The third table then has a FK to tblItems. In a way tblItems is a parent of the other two items tables. To query for an Item it would be necessary to create a JOIN between tblItems, tblSystemItems and tblClientItems.
[EDIT-for comment below] If the tblSystemItems and tblClientItems control their own PK then you can still let them. You would probably insert into tblSystemItems first then insert into tblItems. When you implement an inheritance structure using a tool like Hibernate you end up with something like this.
Add a table called Items with a PK ItemiD, And a single column called ItemType = "System" or "Client" then have ClientItems table PK (named ClientItemId) and SystemItems PK (named SystemItemId) both also be FKs to Items.ItemId, (These relationships are zero to one relationships (0-1)

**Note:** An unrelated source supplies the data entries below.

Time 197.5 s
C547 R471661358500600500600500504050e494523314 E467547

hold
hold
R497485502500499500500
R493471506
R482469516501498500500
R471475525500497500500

Then in your third table that references an item, just have it's FK constraint reference the itemId in this extra (Items) table...
If you are using stored procedures to implement inserts, just have the stored proc that inserts items insert a new record into the Items table first, and then, using the auto-generated PK value in that table insert the actual data record into either SystemItems or ClientItems (depending on which it is) as part of the same stored proc call, using the auto-generated (identity) value that the system inserted into the Items table ItemId column.
This is called "SubClassing"
I've been puzzling over your table design. I'm not certain that it is right. I realise that the third table may just be providing detail information, but I can't help thinking that the primary key is actually the one in your ITEM table and the FOREIGN keys are the ones in your system and client item tables. You'd then just need to do right outer joins from Item to the system and client item tables, and all constraints would work fine.
I have a similar situation in a database I'm using. I have a "candidate key" on each table that I call EntityID. Then, if there's a table that needs to refer to items in more than one of the other tables, I use EntityID to refer to that row. I do have an Entity table to cross reference everything (so that EntityID is the primary key of the Entity table, and all other EntityID's are FKs), but I don't find myself using the Entity table very often.